I understand the basics of how dual numbers work, as well as how they are used for automatic differentiation, as described here: Dual Numbers & Automatic Differentiation
I was wondering, how would you extend this concept to get partial derivatives of a function? Basically I have a multivariable function, and I'd like to calculate it's value and gradient for a specific input.

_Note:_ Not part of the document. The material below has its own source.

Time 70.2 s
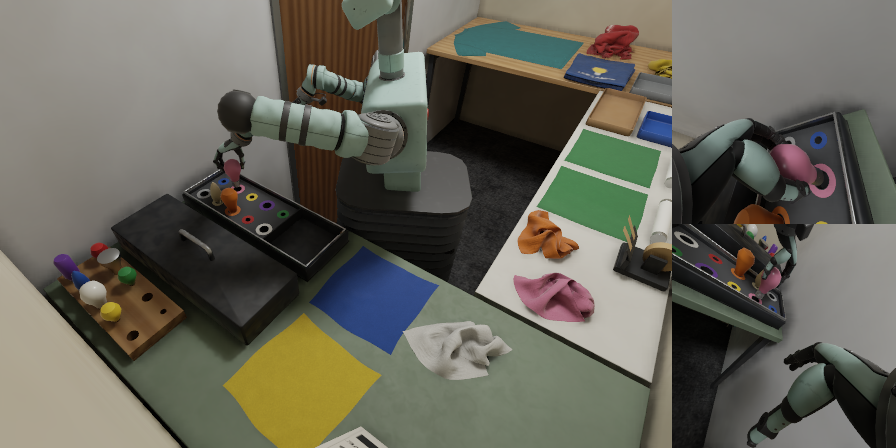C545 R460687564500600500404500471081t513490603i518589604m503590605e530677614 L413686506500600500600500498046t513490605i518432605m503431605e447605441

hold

I started off by looking at how multiplication of dual numbers is derived for a function of a single variable of the form $y=f(x)$. (Note the $\epsilon^2$ in the last step turns to 0 which makes that term disappear):
$(a+b\epsilon)*(c+d\epsilon) = \\ ac+(bc+ad)\epsilon+bd\epsilon^2 = \\ ac + (bc+ad)\epsilon$
That made me think that maybe I could just have an $\epsilon$ defined per variable in a $z=f(x,y)$ function, so I gave it a shot. (Note that the $x^2$ and $y^2$ terms disappear below for the same reason as above):
$ x=\epsilon_x \\ y=\epsilon_y \\ (a+bx+cy)*(d+ex+fy)= \\ ad+(ae+bd)x+(af+cd)y+(bf+ce)xy+bex^2+cfy^2= \\ ad+(ae+bd)x+(af+cd)y+(bf+ce)xy $
This looks pretty good except for the $xy$ term, which I have no idea how to account for in the gradient, or how to interpret.
Can anyone help me out towards understanding how to do multivariable automatic differentiation?